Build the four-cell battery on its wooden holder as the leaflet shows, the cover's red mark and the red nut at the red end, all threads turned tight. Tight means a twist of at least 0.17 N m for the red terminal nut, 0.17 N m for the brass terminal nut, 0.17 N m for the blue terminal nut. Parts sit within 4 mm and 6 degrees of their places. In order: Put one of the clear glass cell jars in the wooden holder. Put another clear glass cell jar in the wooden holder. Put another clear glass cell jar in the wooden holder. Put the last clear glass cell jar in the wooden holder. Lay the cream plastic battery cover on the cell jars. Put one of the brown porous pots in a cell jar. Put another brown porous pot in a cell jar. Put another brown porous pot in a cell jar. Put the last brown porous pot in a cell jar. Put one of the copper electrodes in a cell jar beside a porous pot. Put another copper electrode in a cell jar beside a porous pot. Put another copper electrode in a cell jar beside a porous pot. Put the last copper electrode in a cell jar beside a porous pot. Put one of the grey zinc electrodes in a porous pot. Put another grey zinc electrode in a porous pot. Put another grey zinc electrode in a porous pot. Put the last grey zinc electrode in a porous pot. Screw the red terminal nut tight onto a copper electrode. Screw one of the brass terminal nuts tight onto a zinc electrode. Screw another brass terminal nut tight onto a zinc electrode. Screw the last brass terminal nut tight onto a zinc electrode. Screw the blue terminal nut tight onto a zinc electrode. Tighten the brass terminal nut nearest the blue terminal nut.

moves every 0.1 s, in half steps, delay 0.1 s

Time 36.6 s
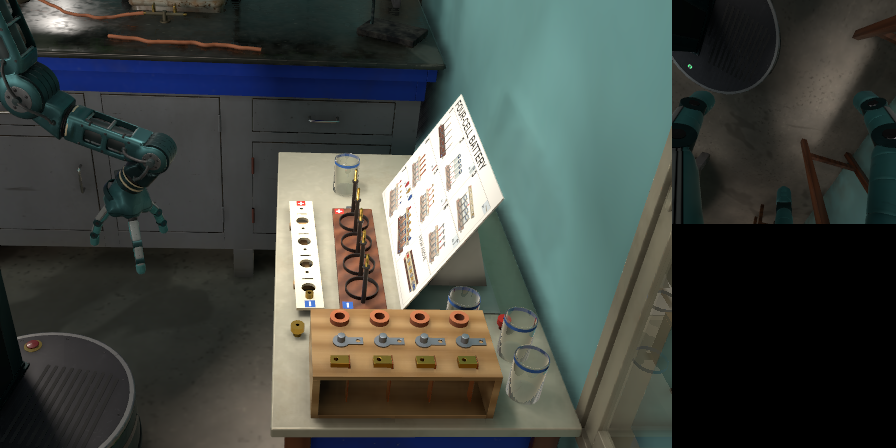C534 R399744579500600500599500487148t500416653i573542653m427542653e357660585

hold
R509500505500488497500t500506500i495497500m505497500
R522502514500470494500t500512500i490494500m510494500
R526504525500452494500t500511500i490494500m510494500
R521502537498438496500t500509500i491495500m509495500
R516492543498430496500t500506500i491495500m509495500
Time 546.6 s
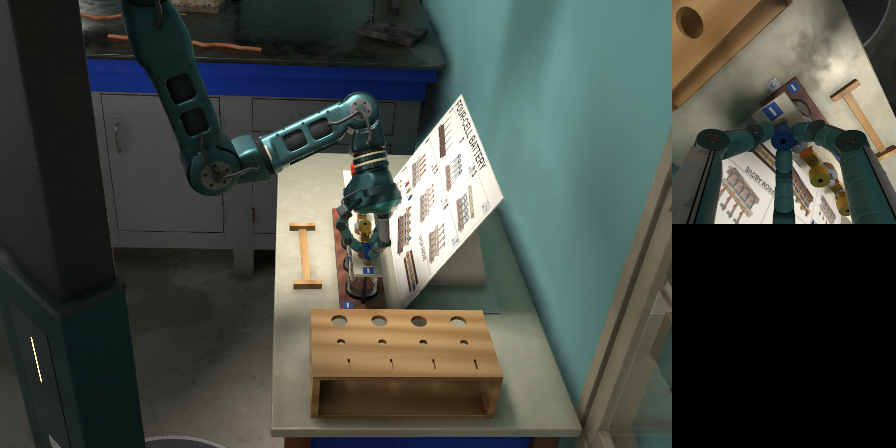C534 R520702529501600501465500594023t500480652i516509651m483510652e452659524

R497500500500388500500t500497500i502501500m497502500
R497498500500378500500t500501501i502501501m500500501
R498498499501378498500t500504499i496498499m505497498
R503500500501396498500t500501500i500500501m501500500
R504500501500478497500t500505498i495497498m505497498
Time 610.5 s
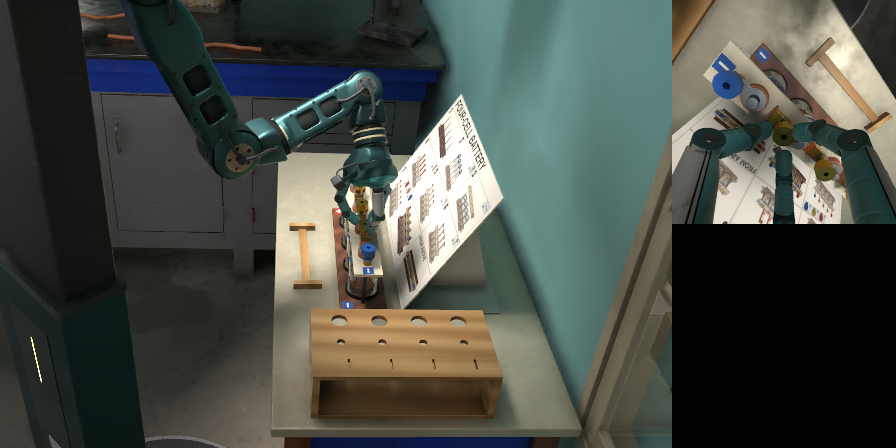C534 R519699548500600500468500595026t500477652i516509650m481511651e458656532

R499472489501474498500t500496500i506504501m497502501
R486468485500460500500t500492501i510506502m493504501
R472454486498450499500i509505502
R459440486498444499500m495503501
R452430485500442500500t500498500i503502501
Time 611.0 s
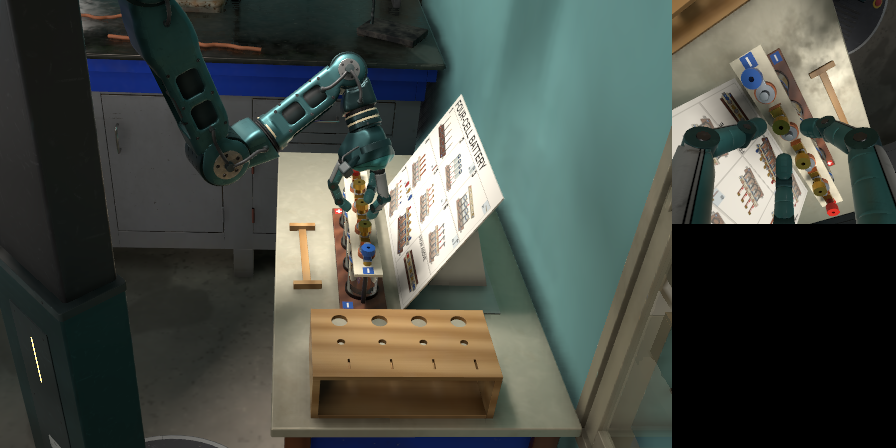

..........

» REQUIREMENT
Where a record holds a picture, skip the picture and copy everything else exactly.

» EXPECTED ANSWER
Build the four-cell battery on its wooden holder as the leaflet shows, the cover's red mark and the red nut at the red end, all threads turned tight. Tight means a twist of at least 0.17 N m for the red terminal nut, 0.17 N m for the brass terminal nut, 0.17 N m for the blue terminal nut. Parts sit within 4 mm and 6 degrees of their places. In order: Put one of the clear glass cell jars in the wooden holder. Put another clear glass cell jar in the wooden holder. Put another clear glass cell jar in the wooden holder. Put the last clear glass cell jar in the wooden holder. Lay the cream plastic battery cover on the cell jars. Put one of the brown porous pots in a cell jar. Put another brown porous pot in a cell jar. Put another brown porous pot in a cell jar. Put the last brown porous pot in a cell jar. Put one of the copper electrodes in a cell jar beside a porous pot. Put another copper electrode in a cell jar beside a porous pot. Put another copper electrode in a cell jar beside a porous pot. Put the last copper electrode in a cell jar beside a porous pot. Put one of the grey zinc electrodes in a porous pot. Put another grey zinc electrode in a porous pot. Put another grey zinc electrode in a porous pot. Put the last grey zinc electrode in a porous pot. Screw the red terminal nut tight onto a copper electrode. Screw one of the brass terminal nuts tight onto a zinc electrode. Screw another brass terminal nut tight onto a zinc electrode. Screw the last brass terminal nut tight onto a zinc electrode. Screw the blue terminal nut tight onto a zinc electrode. Tighten the brass terminal nut nearest the blue terminal nut.

moves every 0.1 s, in half steps, delay 0.1 s

Time 36.6 s
C534 R399744579500600500599500487148t500416653i573542653m427542653e357660585

hold
R509500505500488497500t500506500i495497500m505497500
R522502514500470494500t500512500i490494500m510494500
R526504525500452494500t500511500i490494500m510494500
R521502537498438496500t500509500i491495500m509495500
R516492543498430496500t500506500i491495500m509495500
Time 546.6 s
C534 R520702529501600501465500594023t500480652i516509651m483510652e452659524

R497500500500388500500t500497500i502501500m497502500
R497498500500378500500t500501501i502501501m500500501
R498498499501378498500t500504499i496498499m505497498
R503500500501396498500t500501500i500500501m501500500
R504500501500478497500t500505498i495497498m505497498
Time 610.5 s
C534 R519699548500600500468500595026t500477652i516509650m481511651e458656532

R499472489501474498500t500496500i506504501m497502501
R486468485500460500500t500492501i510506502m493504501
R472454486498450499500i509505502
R459440486498444499500m495503501
R452430485500442500500t500498500i503502501
Time 611.0 s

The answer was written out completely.